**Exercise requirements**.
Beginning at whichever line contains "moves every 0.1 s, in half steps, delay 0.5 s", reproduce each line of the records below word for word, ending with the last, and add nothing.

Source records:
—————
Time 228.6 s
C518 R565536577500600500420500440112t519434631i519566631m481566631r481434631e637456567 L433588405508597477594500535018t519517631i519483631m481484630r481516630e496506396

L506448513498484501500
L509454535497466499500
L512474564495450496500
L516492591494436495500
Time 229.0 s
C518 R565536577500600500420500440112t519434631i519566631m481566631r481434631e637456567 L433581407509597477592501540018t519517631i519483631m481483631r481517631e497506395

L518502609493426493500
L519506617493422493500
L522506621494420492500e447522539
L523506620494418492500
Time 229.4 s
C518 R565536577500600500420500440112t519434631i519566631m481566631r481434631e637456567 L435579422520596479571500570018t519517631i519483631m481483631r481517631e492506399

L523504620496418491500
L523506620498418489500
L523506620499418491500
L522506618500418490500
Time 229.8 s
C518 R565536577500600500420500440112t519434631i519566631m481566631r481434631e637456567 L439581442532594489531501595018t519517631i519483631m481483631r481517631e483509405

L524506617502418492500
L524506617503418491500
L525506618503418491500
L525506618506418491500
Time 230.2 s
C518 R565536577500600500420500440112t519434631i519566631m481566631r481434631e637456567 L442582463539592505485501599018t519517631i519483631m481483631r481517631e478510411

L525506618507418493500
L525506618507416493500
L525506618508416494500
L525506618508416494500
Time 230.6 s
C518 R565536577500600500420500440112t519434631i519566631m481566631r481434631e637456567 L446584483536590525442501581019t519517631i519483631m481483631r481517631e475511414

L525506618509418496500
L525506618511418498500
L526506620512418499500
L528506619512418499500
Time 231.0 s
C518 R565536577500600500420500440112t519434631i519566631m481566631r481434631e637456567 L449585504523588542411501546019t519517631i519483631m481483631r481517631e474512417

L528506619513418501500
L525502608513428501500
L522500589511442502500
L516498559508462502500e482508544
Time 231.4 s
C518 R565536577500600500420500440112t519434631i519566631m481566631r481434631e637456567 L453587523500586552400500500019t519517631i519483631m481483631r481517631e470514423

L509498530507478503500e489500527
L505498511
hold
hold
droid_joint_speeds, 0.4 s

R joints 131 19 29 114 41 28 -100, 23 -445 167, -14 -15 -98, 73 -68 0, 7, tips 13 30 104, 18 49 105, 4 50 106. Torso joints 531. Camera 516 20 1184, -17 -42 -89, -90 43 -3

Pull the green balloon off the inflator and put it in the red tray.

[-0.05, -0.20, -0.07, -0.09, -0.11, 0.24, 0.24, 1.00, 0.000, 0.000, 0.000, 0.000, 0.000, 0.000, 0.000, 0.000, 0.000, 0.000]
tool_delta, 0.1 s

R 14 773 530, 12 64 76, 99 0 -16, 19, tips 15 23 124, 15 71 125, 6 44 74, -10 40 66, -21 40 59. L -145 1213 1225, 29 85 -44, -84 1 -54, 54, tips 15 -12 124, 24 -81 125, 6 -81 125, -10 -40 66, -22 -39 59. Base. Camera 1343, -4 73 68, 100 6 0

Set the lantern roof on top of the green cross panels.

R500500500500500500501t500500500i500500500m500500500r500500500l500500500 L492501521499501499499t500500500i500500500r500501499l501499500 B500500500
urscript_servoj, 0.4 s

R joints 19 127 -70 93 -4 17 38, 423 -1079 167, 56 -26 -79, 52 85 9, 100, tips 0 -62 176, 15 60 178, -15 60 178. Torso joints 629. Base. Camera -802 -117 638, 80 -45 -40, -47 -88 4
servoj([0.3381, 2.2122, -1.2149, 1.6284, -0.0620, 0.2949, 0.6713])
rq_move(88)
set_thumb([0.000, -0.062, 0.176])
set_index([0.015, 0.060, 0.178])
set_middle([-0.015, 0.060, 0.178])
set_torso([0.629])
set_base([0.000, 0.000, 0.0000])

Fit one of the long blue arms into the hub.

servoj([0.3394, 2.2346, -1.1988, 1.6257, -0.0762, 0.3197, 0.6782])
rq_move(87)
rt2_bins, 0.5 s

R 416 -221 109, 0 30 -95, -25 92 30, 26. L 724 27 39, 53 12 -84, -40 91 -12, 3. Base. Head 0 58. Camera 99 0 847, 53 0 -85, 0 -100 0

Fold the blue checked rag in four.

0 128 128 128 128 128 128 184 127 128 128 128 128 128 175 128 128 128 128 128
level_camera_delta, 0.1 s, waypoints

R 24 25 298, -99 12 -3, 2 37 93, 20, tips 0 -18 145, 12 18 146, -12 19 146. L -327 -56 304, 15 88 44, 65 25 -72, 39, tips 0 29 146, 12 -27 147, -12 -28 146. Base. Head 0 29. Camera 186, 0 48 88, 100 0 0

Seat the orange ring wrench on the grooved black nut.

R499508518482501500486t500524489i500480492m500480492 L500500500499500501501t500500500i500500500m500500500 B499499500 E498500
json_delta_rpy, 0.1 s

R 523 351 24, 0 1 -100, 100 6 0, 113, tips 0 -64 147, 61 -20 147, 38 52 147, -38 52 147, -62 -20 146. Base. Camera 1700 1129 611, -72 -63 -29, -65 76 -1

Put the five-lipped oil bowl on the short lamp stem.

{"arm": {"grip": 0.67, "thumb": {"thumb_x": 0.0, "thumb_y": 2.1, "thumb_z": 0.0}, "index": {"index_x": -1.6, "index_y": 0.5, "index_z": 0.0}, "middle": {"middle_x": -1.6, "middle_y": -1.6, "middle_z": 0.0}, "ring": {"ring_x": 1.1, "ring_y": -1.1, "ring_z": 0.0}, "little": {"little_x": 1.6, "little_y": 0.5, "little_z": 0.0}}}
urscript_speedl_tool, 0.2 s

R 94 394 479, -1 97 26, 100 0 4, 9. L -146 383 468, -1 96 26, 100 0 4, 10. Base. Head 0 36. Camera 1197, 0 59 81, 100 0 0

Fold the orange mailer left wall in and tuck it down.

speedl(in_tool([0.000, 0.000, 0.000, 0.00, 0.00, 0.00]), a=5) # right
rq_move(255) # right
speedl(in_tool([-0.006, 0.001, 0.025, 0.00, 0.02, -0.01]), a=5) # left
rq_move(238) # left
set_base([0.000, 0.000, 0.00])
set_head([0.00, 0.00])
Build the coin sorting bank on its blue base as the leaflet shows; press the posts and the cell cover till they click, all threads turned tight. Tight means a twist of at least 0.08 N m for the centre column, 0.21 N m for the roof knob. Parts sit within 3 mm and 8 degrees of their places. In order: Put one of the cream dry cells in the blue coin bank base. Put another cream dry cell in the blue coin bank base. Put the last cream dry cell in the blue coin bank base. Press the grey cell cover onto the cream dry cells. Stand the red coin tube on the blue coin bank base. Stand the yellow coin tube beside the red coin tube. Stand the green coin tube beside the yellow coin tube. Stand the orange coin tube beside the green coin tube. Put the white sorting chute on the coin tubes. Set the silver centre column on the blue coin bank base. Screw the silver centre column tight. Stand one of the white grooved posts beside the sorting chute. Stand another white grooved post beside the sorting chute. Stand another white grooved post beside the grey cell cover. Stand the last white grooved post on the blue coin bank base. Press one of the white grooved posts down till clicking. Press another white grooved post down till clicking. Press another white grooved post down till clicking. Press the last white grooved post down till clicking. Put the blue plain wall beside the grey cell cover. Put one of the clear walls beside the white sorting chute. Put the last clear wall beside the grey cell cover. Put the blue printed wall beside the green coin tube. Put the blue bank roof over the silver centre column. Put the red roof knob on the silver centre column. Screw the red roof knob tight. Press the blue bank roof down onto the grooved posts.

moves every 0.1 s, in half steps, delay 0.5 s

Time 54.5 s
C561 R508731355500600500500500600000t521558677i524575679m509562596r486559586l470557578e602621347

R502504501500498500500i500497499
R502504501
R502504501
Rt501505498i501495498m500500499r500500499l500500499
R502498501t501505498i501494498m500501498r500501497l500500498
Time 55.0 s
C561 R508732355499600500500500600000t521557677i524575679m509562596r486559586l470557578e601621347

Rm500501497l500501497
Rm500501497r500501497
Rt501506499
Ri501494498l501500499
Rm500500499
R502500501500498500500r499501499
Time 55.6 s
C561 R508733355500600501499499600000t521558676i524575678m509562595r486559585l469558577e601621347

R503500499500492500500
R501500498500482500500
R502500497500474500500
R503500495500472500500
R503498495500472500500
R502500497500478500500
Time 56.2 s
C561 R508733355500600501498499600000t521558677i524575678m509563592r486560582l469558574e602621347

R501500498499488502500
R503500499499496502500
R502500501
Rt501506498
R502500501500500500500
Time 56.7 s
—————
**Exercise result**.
moves every 0.1 s, in half steps, delay 0.5 s

Time 54.5 s
C561 R508731355500600500500500600000t521558677i524575679m509562596r486559586l470557578e602621347

R502504501500498500500i500497499
R502504501
R502504501
Rt501505498i501495498m500500499r500500499l500500499
R502498501t501505498i501494498m500501498r500501497l500500498
Time 55.0 s
C561 R508732355499600500500500600000t521557677i524575679m509562596r486559586l470557578e601621347

Rm500501497l500501497
Rm500501497r500501497
Rt501506499
Ri501494498l501500499
Rm500500499
R502500501500498500500r499501499
Time 55.6 s
C561 R508733355500600501499499600000t521558676i524575678m509562595r486559585l469558577e601621347

R503500499500492500500
R501500498500482500500
R502500497500474500500
R503500495500472500500
R503498495500472500500
R502500497500478500500
Time 56.2 s
C561 R508733355500600501498499600000t521558677i524575678m509563592r486560582l469558574e602621347

R501500498499488502500
R503500499499496502500
R502500501
Rt501506498
R502500501500500500500
Time 56.7 s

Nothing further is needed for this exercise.